Typical turbine blade design systems are based on parametric studies and engineering experience. Best practices use feedback from manufactured hardware to additionally create producible designs and establish tolerances. Often there is a large gap in understanding of true hardware variation and the ability to describe and analyze it without over simplification. Previously, hardware inspections that feed analyses were limited based on Coordinate Measurement Machines (CMM) point inspection, optical measurements or gages designed to measure specific features. Those details were input into parametric models in an attempt to quantify the impact of hardware variation. Each measurement method has its limitations including accuracy and methodology which can affect the evaluation results. With the advent of 3D scanning, the complex 3D nature of airfoil designs can be described accurately with minimal simplification or assumptions. Actual hardware can be analyzed and assessed for design requirement compliance. In this study, 3D structured light inspection technology is used to assess aerodynamic performance and mechanical durability variation on a statistical sample of actual production hardware.
A Honeywell designed auxiliary power unit second stage uncooled turbine rotor was used as a test case for this study. Thirty-five (35) blade castings randomly selected from three different casting mold lots were scanned using structured light to capture manufacturing process variation. The 3D scanning was completed using controls and robust scanning techniques certified for metrology use. Scans were assessed according to manufacturing requirements and correlated to aerodynamic and mechanical requirements using nominal machining geometry based on datum alignments.
Analyses were performed using STAR-CCM+ for aerodynamic performance and ANSYS for mechanical durability. The designed nominal geometry was used as a baseline for comparison. HEEDS was used to automate the aerodynamic analysis process — replacing the baseline model with the scanned data, merging the new geometry with the base model, meshing, applying boundary conditions, and solving in remote Linux clusters. The automation process achieved a significant reduction in cycle time from several weeks to a few days.

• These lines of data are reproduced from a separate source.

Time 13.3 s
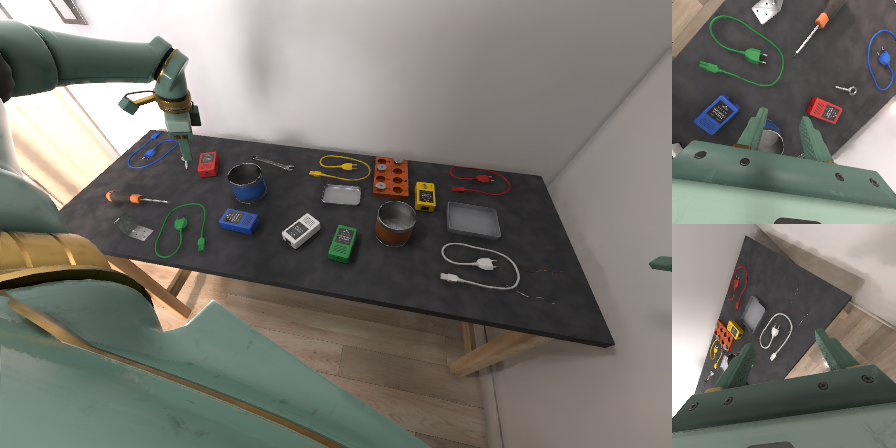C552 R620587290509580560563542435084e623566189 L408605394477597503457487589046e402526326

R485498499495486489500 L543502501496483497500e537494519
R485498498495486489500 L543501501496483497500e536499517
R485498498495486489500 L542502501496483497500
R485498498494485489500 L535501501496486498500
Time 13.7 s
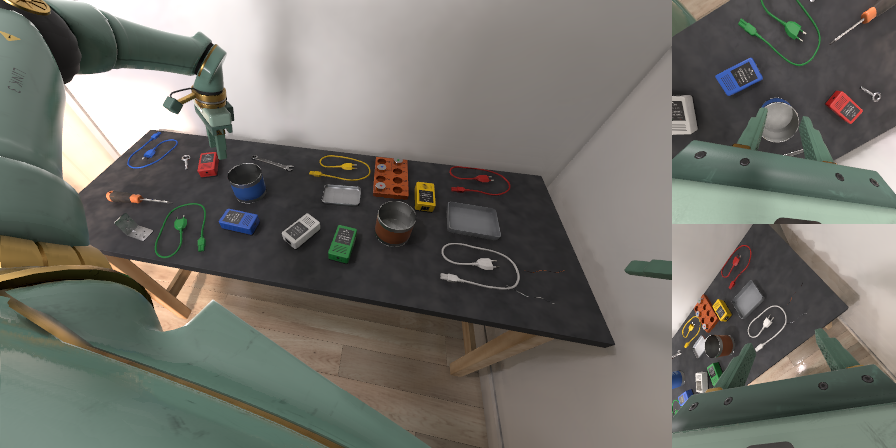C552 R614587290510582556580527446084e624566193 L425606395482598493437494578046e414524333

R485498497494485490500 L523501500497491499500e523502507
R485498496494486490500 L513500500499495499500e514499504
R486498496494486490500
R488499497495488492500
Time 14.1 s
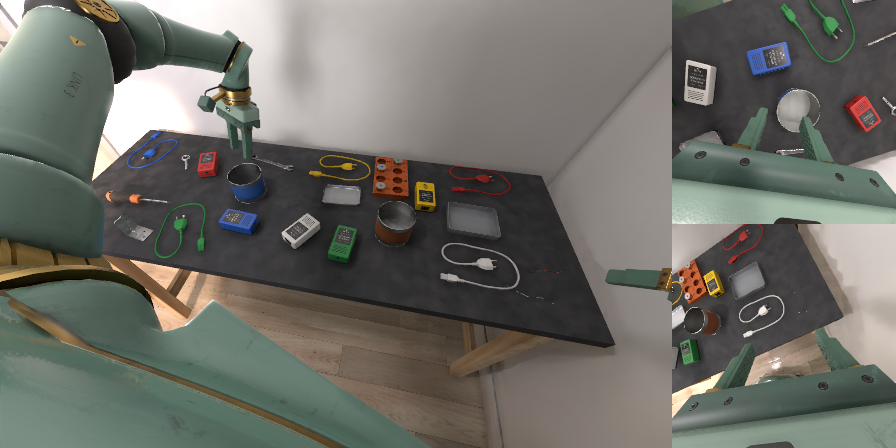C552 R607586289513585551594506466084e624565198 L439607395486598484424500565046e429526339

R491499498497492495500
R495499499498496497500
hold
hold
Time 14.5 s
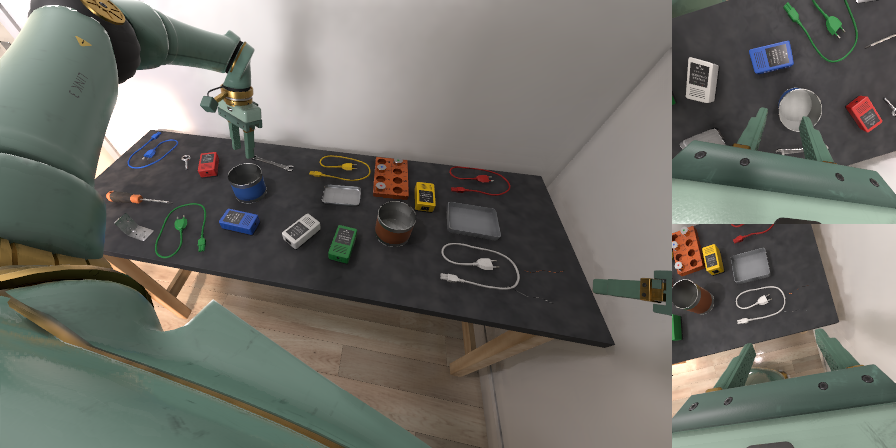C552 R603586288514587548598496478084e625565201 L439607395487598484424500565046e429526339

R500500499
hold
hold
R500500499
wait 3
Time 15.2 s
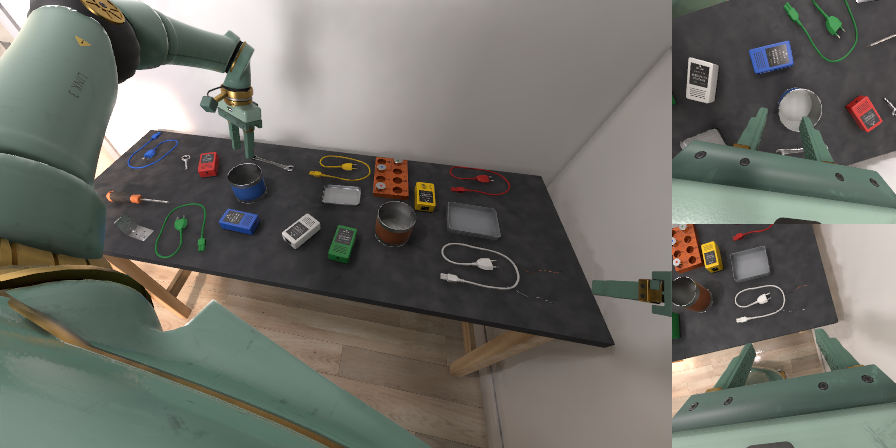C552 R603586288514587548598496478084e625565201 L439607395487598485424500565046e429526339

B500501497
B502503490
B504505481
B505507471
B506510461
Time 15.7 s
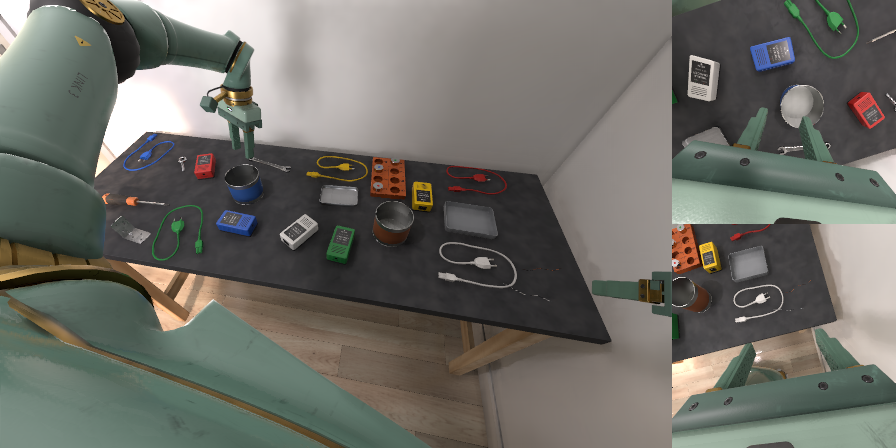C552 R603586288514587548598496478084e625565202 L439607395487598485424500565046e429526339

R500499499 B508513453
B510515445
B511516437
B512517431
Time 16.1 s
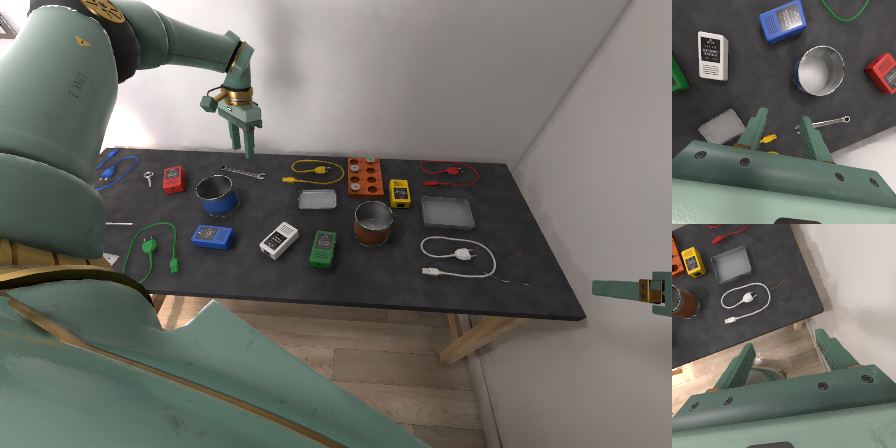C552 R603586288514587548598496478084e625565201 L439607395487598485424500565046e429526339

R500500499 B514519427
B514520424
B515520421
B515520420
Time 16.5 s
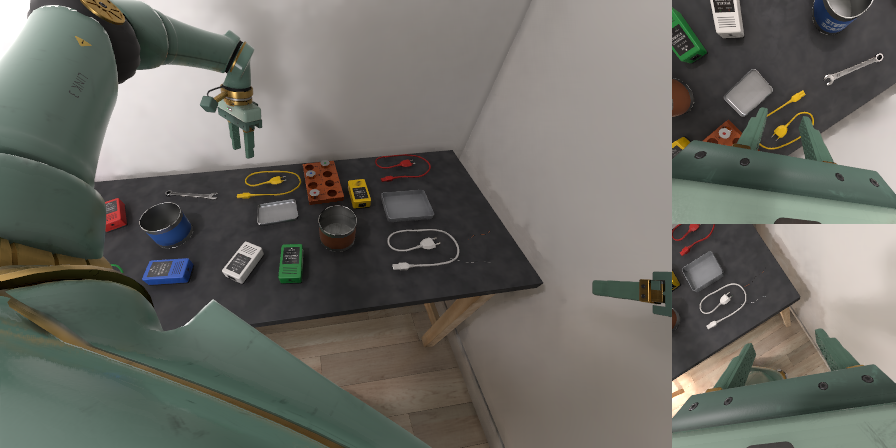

Similarly, the same structured light scan data was used to evaluate mechanical durability in ANSYS. Scan data was aligned to machining datums, boolean cut with nominal CAD machining geometry and directly converted to solid models using SpaceClaim. The solid model was meshed in ANSYS and merged onto the baseline FEA model for solving. Macros were used to automate the analysis process of each part scan and output stresses at critical locations for durability assessment.
Using a combination of analytical tools and actual scan hardware, the impact of manufacturing variation could be understood. Integrating scan data directly to analysis reduces engineering assumptions and gives a better understanding of reality.